Swords to Plowshares

Swords to plowshares is a concept in which military weapons or technologies are converted for peaceful civilian applications. An expression of this concept can be seen a bronze statue in the United Nations garden called ‘Let Us Beat Swords into Plowshares,’ a gift from the Soviet Union sculpted by Evgeniy Vuchetich, representing the figure of a man hammering a sword into the shape of a plowshare.

The phrase originates from the Book of Isaiah: ‘And many people shall go and say, Come ye, and let us go up to the mountain of the Lord, to the house of the God of Jacob; and He will teach us of His ways, and we will walk in His paths: for out of Zion shall go forth the law, and the word of the Lord from Jerusalem. And He shall judge among the nations, and shall rebuke many people: and they shall beat their swords into plowshares, and their spears into pruning hooks: nation shall not lift up sword against nation, neither shall they learn war any more.

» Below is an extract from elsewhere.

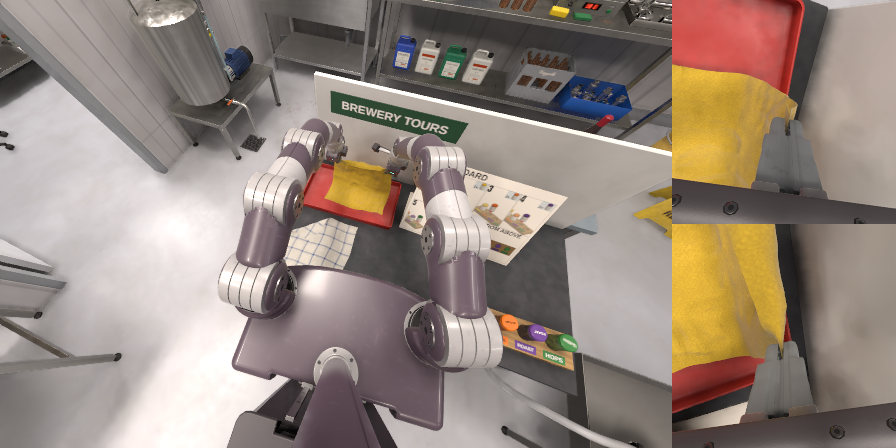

The plowshare is often used to symbolize creative tools that benefit mankind, as opposed to destructive tools of war, symbolized by the sword, a similar sharp metal tool with an arguably opposite use. An ongoing example as of 2013, is the Megatons to Megawatts Program: the dismantling of nuclear weapons and the use of their contents as fuel in civilian electric power stations. Nuclear fission development, originally accelerated for World War II weapons needs, has been applied to many civilian purposes since its use at Hiroshima and Nagasaki, including electricity and radiopharmaceuticals.

The later use of nuclear fusion in weapons designs, supplied the ability to create new elements, such as einsteinium, which was key to explaining the r-process in nucleosynthesis. Electricity generation from fusion power will require further research before it can become as practical as nuclear fission power stations. One approach to this end is inertial confinement fusion, which follows the same mechanism to achieving a fusion power station, radiation implosion, as that which was originally developed for weapons use, the Teller-Ulam design.

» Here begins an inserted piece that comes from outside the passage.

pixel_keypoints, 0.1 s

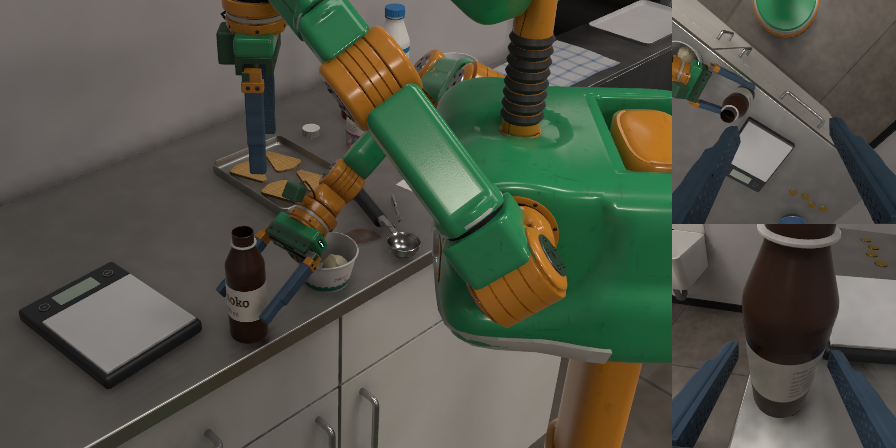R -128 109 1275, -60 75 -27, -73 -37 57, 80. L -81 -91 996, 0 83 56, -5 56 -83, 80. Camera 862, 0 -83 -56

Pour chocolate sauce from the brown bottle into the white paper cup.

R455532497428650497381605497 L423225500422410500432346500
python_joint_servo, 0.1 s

In his farewell address, U.S. President Dwight Eisenhower, when speaking about the military-industrial complex stated: ‘Until the latest of our world conflicts, the United States had no armaments industry. American makers of plowshares could, with time and as required, make swords as well. But now we can no longer risk emergency improvisation of national defense; we have been compelled to create a permanent armaments industry of vast proportions. Added to this, three and a half million men and women are directly engaged in the defense establishment. We annually spend on military security more than the net income of all United States corporations.’